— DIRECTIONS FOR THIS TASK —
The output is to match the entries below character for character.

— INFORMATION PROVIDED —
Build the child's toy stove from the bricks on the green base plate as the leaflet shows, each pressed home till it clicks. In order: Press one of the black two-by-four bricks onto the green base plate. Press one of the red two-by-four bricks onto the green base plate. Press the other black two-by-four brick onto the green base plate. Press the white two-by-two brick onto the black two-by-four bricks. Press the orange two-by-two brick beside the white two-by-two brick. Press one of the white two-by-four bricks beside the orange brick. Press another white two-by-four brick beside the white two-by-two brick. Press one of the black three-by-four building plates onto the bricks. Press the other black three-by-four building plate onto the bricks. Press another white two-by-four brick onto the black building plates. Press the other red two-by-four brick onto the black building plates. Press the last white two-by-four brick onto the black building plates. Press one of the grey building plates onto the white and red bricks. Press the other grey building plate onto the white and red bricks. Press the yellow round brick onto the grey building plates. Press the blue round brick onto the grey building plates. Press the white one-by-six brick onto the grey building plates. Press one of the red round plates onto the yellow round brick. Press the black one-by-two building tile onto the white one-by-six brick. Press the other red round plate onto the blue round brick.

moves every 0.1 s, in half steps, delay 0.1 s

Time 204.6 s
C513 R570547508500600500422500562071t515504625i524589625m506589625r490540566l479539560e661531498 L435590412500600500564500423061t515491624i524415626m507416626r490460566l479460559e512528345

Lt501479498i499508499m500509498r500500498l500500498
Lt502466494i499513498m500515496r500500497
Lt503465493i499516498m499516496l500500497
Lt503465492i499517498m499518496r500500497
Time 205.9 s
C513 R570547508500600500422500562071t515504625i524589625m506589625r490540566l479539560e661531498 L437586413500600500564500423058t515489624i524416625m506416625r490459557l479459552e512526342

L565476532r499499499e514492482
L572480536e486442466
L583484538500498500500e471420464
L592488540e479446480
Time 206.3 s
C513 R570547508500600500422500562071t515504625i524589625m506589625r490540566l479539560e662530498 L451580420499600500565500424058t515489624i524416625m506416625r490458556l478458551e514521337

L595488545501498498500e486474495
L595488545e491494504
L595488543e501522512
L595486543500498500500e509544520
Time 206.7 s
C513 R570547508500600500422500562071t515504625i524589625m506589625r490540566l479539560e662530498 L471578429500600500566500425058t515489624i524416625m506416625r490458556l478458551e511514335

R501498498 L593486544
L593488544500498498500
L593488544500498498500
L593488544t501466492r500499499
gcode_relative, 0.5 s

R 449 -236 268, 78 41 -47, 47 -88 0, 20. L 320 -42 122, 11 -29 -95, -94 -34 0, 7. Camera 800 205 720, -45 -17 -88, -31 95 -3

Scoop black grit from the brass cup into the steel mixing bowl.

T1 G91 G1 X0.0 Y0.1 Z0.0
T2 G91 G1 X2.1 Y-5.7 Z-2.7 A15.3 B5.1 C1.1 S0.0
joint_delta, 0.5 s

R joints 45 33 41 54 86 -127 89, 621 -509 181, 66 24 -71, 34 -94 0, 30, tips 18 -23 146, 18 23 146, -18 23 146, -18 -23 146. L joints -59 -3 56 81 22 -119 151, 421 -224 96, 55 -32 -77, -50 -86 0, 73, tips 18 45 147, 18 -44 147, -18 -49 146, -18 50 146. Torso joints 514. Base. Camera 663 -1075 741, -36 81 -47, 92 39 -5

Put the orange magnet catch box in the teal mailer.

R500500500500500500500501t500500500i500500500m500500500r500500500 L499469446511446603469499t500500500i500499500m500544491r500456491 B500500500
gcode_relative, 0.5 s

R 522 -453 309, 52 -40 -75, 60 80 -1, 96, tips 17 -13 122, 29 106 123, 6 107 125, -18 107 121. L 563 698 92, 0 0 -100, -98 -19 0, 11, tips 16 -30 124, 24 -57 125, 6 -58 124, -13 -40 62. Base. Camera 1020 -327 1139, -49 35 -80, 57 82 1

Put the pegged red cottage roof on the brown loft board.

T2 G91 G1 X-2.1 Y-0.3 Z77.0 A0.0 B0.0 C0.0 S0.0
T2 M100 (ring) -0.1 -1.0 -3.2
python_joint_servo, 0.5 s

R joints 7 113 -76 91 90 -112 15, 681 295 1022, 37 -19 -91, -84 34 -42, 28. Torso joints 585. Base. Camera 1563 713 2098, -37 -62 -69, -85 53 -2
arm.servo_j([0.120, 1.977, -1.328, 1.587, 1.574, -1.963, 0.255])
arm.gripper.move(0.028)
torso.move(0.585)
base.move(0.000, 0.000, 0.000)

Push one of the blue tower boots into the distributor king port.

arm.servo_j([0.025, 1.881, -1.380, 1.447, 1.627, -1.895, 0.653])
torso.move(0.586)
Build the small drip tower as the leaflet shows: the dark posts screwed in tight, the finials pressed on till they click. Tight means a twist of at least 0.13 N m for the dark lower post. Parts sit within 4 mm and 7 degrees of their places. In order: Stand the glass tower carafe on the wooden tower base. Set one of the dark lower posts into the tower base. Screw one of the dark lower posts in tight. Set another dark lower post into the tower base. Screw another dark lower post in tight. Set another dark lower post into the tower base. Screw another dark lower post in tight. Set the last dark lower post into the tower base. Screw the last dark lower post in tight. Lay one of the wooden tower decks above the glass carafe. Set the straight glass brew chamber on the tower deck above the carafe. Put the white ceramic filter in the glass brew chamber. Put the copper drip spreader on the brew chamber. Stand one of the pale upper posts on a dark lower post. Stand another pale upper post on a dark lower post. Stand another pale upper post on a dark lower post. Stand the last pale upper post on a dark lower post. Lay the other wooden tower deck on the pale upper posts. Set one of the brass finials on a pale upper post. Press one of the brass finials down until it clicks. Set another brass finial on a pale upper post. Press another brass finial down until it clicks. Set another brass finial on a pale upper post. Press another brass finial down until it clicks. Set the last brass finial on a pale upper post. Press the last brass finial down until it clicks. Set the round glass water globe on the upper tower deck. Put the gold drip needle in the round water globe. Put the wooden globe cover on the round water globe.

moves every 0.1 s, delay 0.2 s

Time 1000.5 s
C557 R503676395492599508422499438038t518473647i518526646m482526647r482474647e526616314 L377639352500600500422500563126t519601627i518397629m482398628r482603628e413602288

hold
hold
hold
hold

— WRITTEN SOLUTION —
Build the child's toy stove from the bricks on the green base plate as the leaflet shows, each pressed home till it clicks. In order: Press one of the black two-by-four bricks onto the green base plate. Press one of the red two-by-four bricks onto the green base plate. Press the other black two-by-four brick onto the green base plate. Press the white two-by-two brick onto the black two-by-four bricks. Press the orange two-by-two brick beside the white two-by-two brick. Press one of the white two-by-four bricks beside the orange brick. Press another white two-by-four brick beside the white two-by-two brick. Press one of the black three-by-four building plates onto the bricks. Press the other black three-by-four building plate onto the bricks. Press another white two-by-four brick onto the black building plates. Press the other red two-by-four brick onto the black building plates. Press the last white two-by-four brick onto the black building plates. Press one of the grey building plates onto the white and red bricks. Press the other grey building plate onto the white and red bricks. Press the yellow round brick onto the grey building plates. Press the blue round brick onto the grey building plates. Press the white one-by-six brick onto the grey building plates. Press one of the red round plates onto the yellow round brick. Press the black one-by-two building tile onto the white one-by-six brick. Press the other red round plate onto the blue round brick.

moves every 0.1 s, in half steps, delay 0.1 s

Time 204.6 s
C513 R570547508500600500422500562071t515504625i524589625m506589625r490540566l479539560e661531498 L435590412500600500564500423061t515491624i524415626m507416626r490460566l479460559e512528345

Lt501479498i499508499m500509498r500500498l500500498
Lt502466494i499513498m500515496r500500497
Lt503465493i499516498m499516496l500500497
Lt503465492i499517498m499518496r500500497
Time 205.9 s
C513 R570547508500600500422500562071t515504625i524589625m506589625r490540566l479539560e661531498 L437586413500600500564500423058t515489624i524416625m506416625r490459557l479459552e512526342

L565476532r499499499e514492482
L572480536e486442466
L583484538500498500500e471420464
L592488540e479446480
Time 206.3 s
C513 R570547508500600500422500562071t515504625i524589625m506589625r490540566l479539560e662530498 L451580420499600500565500424058t515489624i524416625m506416625r490458556l478458551e514521337

L595488545501498498500e486474495
L595488545e491494504
L595488543e501522512
L595486543500498500500e509544520
Time 206.7 s
C513 R570547508500600500422500562071t515504625i524589625m506589625r490540566l479539560e662530498 L471578429500600500566500425058t515489624i524416625m506416625r490458556l478458551e511514335

R501498498 L593486544
L593488544500498498500
L593488544500498498500
L593488544t501466492r500499499
gcode_relative, 0.5 s

R 449 -236 268, 78 41 -47, 47 -88 0, 20. L 320 -42 122, 11 -29 -95, -94 -34 0, 7. Camera 800 205 720, -45 -17 -88, -31 95 -3

Scoop black grit from the brass cup into the steel mixing bowl.

T1 G91 G1 X0.0 Y0.1 Z0.0
T2 G91 G1 X2.1 Y-5.7 Z-2.7 A15.3 B5.1 C1.1 S0.0
joint_delta, 0.5 s

R joints 45 33 41 54 86 -127 89, 621 -509 181, 66 24 -71, 34 -94 0, 30, tips 18 -23 146, 18 23 146, -18 23 146, -18 -23 146. L joints -59 -3 56 81 22 -119 151, 421 -224 96, 55 -32 -77, -50 -86 0, 73, tips 18 45 147, 18 -44 147, -18 -49 146, -18 50 146. Torso joints 514. Base. Camera 663 -1075 741, -36 81 -47, 92 39 -5

Put the orange magnet catch box in the teal mailer.

R500500500500500500500501t500500500i500500500m500500500r500500500 L499469446511446603469499t500500500i500499500m500544491r500456491 B500500500
gcode_relative, 0.5 s

R 522 -453 309, 52 -40 -75, 60 80 -1, 96, tips 17 -13 122, 29 106 123, 6 107 125, -18 107 121. L 563 698 92, 0 0 -100, -98 -19 0, 11, tips 16 -30 124, 24 -57 125, 6 -58 124, -13 -40 62. Base. Camera 1020 -327 1139, -49 35 -80, 57 82 1

Put the pegged red cottage roof on the brown loft board.

T2 G91 G1 X-2.1 Y-0.3 Z77.0 A0.0 B0.0 C0.0 S0.0
T2 M100 (ring) -0.1 -1.0 -3.2
python_joint_servo, 0.5 s

R joints 7 113 -76 91 90 -112 15, 681 295 1022, 37 -19 -91, -84 34 -42, 28. Torso joints 585. Base. Camera 1563 713 2098, -37 -62 -69, -85 53 -2
arm.servo_j([0.120, 1.977, -1.328, 1.587, 1.574, -1.963, 0.255])
arm.gripper.move(0.028)
torso.move(0.585)
base.move(0.000, 0.000, 0.000)

Push one of the blue tower boots into the distributor king port.

arm.servo_j([0.025, 1.881, -1.380, 1.447, 1.627, -1.895, 0.653])
torso.move(0.586)
Build the small drip tower as the leaflet shows: the dark posts screwed in tight, the finials pressed on till they click. Tight means a twist of at least 0.13 N m for the dark lower post. Parts sit within 4 mm and 7 degrees of their places. In order: Stand the glass tower carafe on the wooden tower base. Set one of the dark lower posts into the tower base. Screw one of the dark lower posts in tight. Set another dark lower post into the tower base. Screw another dark lower post in tight. Set another dark lower post into the tower base. Screw another dark lower post in tight. Set the last dark lower post into the tower base. Screw the last dark lower post in tight. Lay one of the wooden tower decks above the glass carafe. Set the straight glass brew chamber on the tower deck above the carafe. Put the white ceramic filter in the glass brew chamber. Put the copper drip spreader on the brew chamber. Stand one of the pale upper posts on a dark lower post. Stand another pale upper post on a dark lower post. Stand another pale upper post on a dark lower post. Stand the last pale upper post on a dark lower post. Lay the other wooden tower deck on the pale upper posts. Set one of the brass finials on a pale upper post. Press one of the brass finials down until it clicks. Set another brass finial on a pale upper post. Press another brass finial down until it clicks. Set another brass finial on a pale upper post. Press another brass finial down until it clicks. Set the last brass finial on a pale upper post. Press the last brass finial down until it clicks. Set the round glass water globe on the upper tower deck. Put the gold drip needle in the round water globe. Put the wooden globe cover on the round water globe.

moves every 0.1 s, delay 0.2 s

Time 1000.5 s
C557 R503676395492599508422499438038t518473647i518526646m482526647r482474647e526616314 L377639352500600500422500563126t519601627i518397629m482398628r482603628e413602288

hold
hold
hold
hold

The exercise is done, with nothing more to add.